Upon review, we find that the second attorney provided "meaningful representation," as he vigorously advocated for respondent at trial, filed various motions, engaged in cross-examination, and made appropriate objections (People v Baldi, 54 NY2d 137, 147 [1981]; see generally People v Garrow, 147 AD3d 1160, 1162 [2017]).[FN2] Likewise, we find no merit in respondent's contention that his request for substitute counsel pursuant to County Law article 18-B was improperly denied (see County Law § 722).

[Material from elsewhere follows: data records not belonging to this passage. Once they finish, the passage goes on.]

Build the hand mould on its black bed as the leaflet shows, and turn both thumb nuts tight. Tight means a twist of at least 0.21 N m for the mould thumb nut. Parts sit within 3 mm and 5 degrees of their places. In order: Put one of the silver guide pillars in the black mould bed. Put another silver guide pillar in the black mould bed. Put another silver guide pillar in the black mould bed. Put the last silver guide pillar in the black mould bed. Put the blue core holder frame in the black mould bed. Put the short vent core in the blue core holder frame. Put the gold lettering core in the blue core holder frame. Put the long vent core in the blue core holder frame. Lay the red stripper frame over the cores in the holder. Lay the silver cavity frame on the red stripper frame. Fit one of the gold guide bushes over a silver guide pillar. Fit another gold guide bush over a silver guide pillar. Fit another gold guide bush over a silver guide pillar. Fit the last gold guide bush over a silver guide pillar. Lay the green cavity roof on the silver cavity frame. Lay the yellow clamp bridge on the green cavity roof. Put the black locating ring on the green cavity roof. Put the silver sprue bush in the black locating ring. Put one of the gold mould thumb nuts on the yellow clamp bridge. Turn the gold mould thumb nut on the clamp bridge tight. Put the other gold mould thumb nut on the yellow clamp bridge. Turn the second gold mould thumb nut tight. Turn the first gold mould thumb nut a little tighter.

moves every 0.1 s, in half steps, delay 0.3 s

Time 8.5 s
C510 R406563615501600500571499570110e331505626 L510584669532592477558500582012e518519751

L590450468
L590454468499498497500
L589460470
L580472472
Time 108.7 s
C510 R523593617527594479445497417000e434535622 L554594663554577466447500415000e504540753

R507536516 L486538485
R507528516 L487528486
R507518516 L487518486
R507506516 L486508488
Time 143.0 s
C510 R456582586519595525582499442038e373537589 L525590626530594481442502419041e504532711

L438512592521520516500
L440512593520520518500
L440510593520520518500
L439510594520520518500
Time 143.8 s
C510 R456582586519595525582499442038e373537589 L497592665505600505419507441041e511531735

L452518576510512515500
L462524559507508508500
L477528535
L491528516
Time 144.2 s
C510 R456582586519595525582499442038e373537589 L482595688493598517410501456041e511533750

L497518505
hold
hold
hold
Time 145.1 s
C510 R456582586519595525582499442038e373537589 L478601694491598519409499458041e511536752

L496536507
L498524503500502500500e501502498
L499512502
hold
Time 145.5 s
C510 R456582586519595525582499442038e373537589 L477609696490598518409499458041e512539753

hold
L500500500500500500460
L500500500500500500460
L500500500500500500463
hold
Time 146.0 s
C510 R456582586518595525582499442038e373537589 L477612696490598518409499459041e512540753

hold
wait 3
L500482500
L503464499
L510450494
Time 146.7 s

In this regard, Mental Hygiene Law § 10.06 (c) provides that "[t]he court shall appoint [MHLS] if possible." Finally, respondent's contention that Supreme Court erred in declining to permit him to proceed pro se is not preserved for our review. Respondent withdrew his request prior to the appointment of the second attorney and did not renew it thereafter.
McCarthy, Egan Jr., Devine and Clark, JJ., concur. Ordered that the order is affirmed, without costs.